Within each of the above types of fractures, they will be either nondisplaced or displaced ankle fractures: 

  • Nondisplaced Ankle Fracture – Bones are broken but still in correct position and alignment. 
  • Displaced Ankle Fracture – Fractured portions of bone are separated or misaligned. 

 

Fractures and Ankle Arthritis 

The reason fractures can be linked to future ankle arthritis is that as the number of fracture lines increase, so does the risk of long- term joint damage. Additionally, trimalleolar ankle fractures and pilon fractures have the most cartilage injury. Therefore, these fractures have a higher risk of arthritis in the future. The quicker the fracture is treated effectively by a trained foot and ankle specialist, the better chance you will have of avoiding ankle arthritis in the future. 

 

Treatment for Ankle Fracture 

Certain mild ankle breaks (stable and with no displacement) can be treated non-surgically with a splint, short leg cast, or other protective device such as a walking boot. Some patients may be able to walk immediately while wearing a support while others may have to use crutches to limit weight-bearing. 

For more serious fractures in which bones or bone fragments are misaligned, surgical intervention is necessary to prevent improper healing (malunion) that would impede proper movement in the ankle and possibly lead to other complications. 

Treatment is based on the alignment of the bones and the stability of the ankle joint. The goal is to have the bones heal as close to perfect as possible, preventing any residual instability or malalignment of the bone. 

It’s important to note why alignment and proper treatment of an ankle fracture/break is so important: 

  • A malalignment of as little as two millimeters in the ankle joint can lead to arthritis. 

 

Recovery from Ankle Fracture Surgery 

It takes about six weeks for bones to heal. It could be longer for ligaments or other soft tissues to heal, if also damaged. 

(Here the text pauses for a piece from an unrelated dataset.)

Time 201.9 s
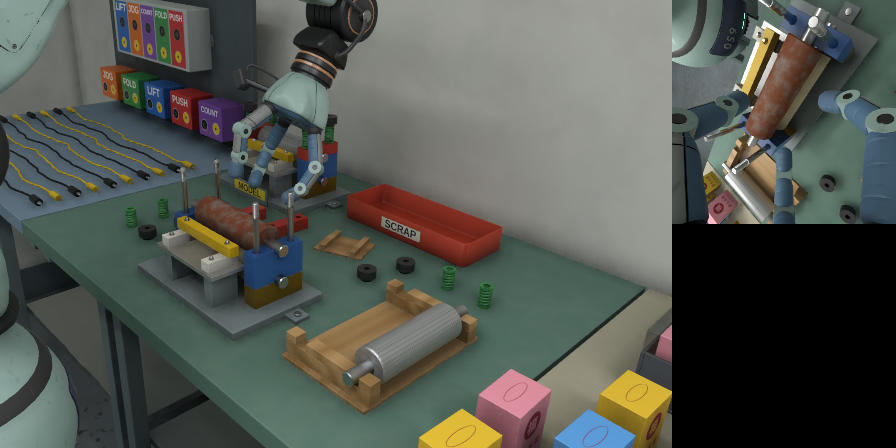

After surgery, patients are typically not weight-bearing for 4 to 6 weeks until the bone heals. Patients are placed on a pain management protocol. For the first couple of weeks, patients are in a splint and are elevating the limb 90% of the day. After 10 to 14 days, the sutures are removed and patients are typically placed into a removable boot. From here, patients can start moving the ankle. At the six-week visit, X-rays are typically obtained. Assuming the bone is healed, patients are then allowed to start weight- bearing and to begin physical therapy. Patients can expect six weeks of therapy or more, if required. 

If you suspect an ankle fracture or bread, you should see a doctor who specializes in foot and ankle conditions. Early intervention is essential to preserving the health of the ankle joint over the long term.